First it is important to know what exactly is a special financial institution (in Dutch: BFI). These BFIs are generally known as letterbox companies that move capital between business units in different countries with the aim of preventing double taxation. Baarsma: ‘That's a clear and understandable motive, especially for a country as the Netherlands with such a strong focus on international trade. The downside is that BFIs can also be used to pay very little to no taxes at all. In the book we show for which part of the dividend, interest and royalty streams this so called tax avoidance can apply. Although in itself it is legal, you could be furrowing your brow because it definitely goes against the spirit of the applicable law. But even this discussion depends on your moral perspective; what percentage of taxation do you consider low?’ 

Reputation damage 

So the book provides insight into the most recent data on letterbox companies. Like what they bring to the Dutch economy (€ 2.2 to € 3.7 billion per year and 7,600 to 14,700 jobs, with the BFIs themselves and with businesses that work for them). Baarsma: ‘There are benefits to a favourable tax climate and there are also disadvantages. The biggest risk is reputational damage. Developing countries miss out on tax income when capital moves out of the country using BFIs. Depending on what you call a developing country, these countries missed an average of € 180 to € 810 million per year in tax revenue over the past three years.’ 

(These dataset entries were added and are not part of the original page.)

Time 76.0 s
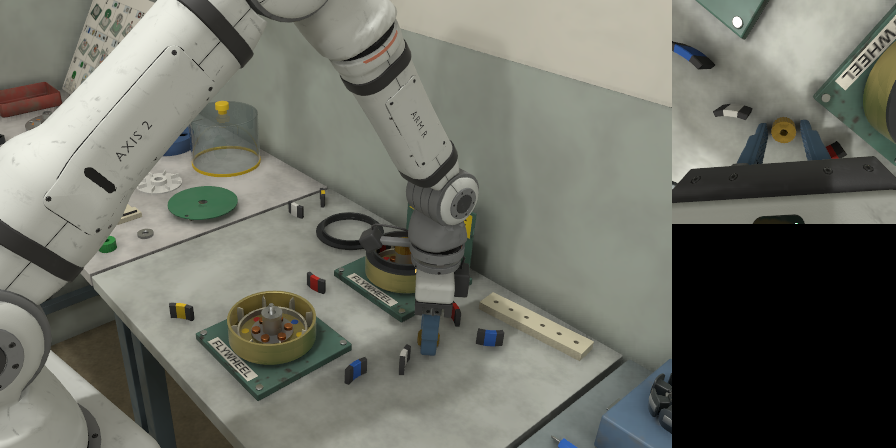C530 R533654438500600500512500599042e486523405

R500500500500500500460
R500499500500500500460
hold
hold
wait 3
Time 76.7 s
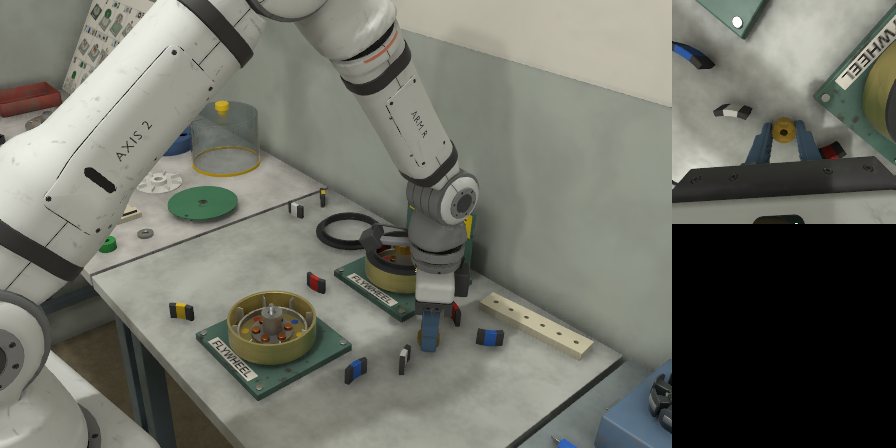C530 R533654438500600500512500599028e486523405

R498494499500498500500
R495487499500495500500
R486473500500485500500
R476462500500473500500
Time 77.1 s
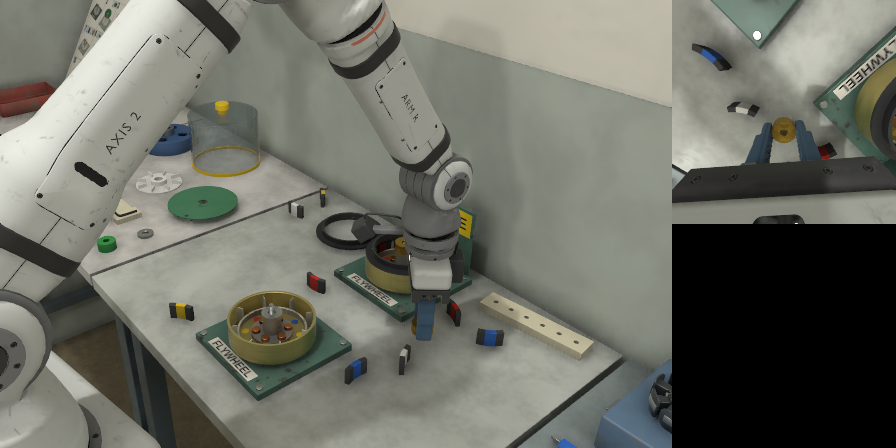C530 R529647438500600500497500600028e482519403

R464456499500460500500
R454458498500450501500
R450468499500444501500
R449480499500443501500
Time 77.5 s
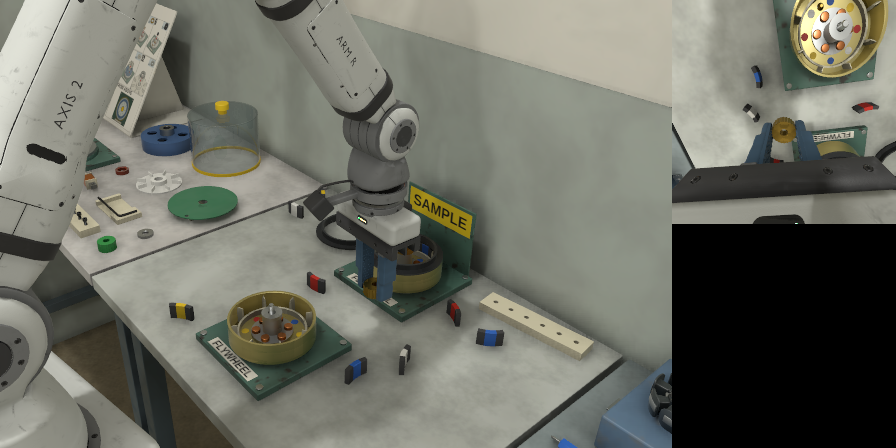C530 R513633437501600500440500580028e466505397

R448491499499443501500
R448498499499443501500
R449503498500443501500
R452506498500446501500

Tightening the reins in the current Dutch tax practice is no solution to tax evasion, says Baarsma. ‘If the Netherlands become less attractive, other countries will fill the gap and the dividend, interest and royalty streams will just move. This is already evident from the example of Starbucks. This coffee chain moved its European headquarters from Amsterdam to London, under the pressure of bad publicity about tax avoidance in the UK. That means less income and employment for the Netherlands, but it doesn’t mean more taxes are being paid in England. But it may be that you feel more comfortable as a country to limit the risk of tax avoidance. That morality may well be worth something.’ 

Rulings 

According to Baarsma there are more countries pursuing a favourable tax climate. ‘England is full in the game. The Netherlands is still quite unique with their rulings; agreements with the tax authorities that give certainty about tax obligations in advance. More countries have such a ruling practice, but traditionally it has worked effectively in the Netherlands. The Dutch tax environment is still attractive for multinational companies compared to most other countries, but England, Ireland and Luxembourg are serious competitors.’ England is accused of luring Starbucks to London with very favourable tax agreements. 

Facts 

As director and researcher of SEO – an organisation that does economic research commissioned by governments, private parties and regulators - Baarsma deals with a wide range of topics besides tax regimes; from logistics to health care, and from the financial sector to the postal market. ‘When it comes to economics, I am an omnivore. My role is to take a critical look from an economics perspective at the dynamics between markets and the government, at the effect of laws and regulations, and everything is based on facts and not on a moral or political perspective. Until now, letterbox companies have often been studied from a moral perspective: it is good or bad? I believe it’s our role to deliver the facts.’ 

Baarsma says SEO is at the cutting edge of science and commerce. ‘We receive no subsidies while doing independent research. We subsidize our scientific activities out of the results for commissioned research. Science for SEO works both ways. We translate scientific knowledge into applied economic research reports and other products for our customers. We also produce scientific articles, often based on our commissioned research. With this book on letterbox companies we feed the public debate, but we will also write a scientific paper. That’s how we will have our method of identifying tax avoidance peer reviewed’, says Baarsma.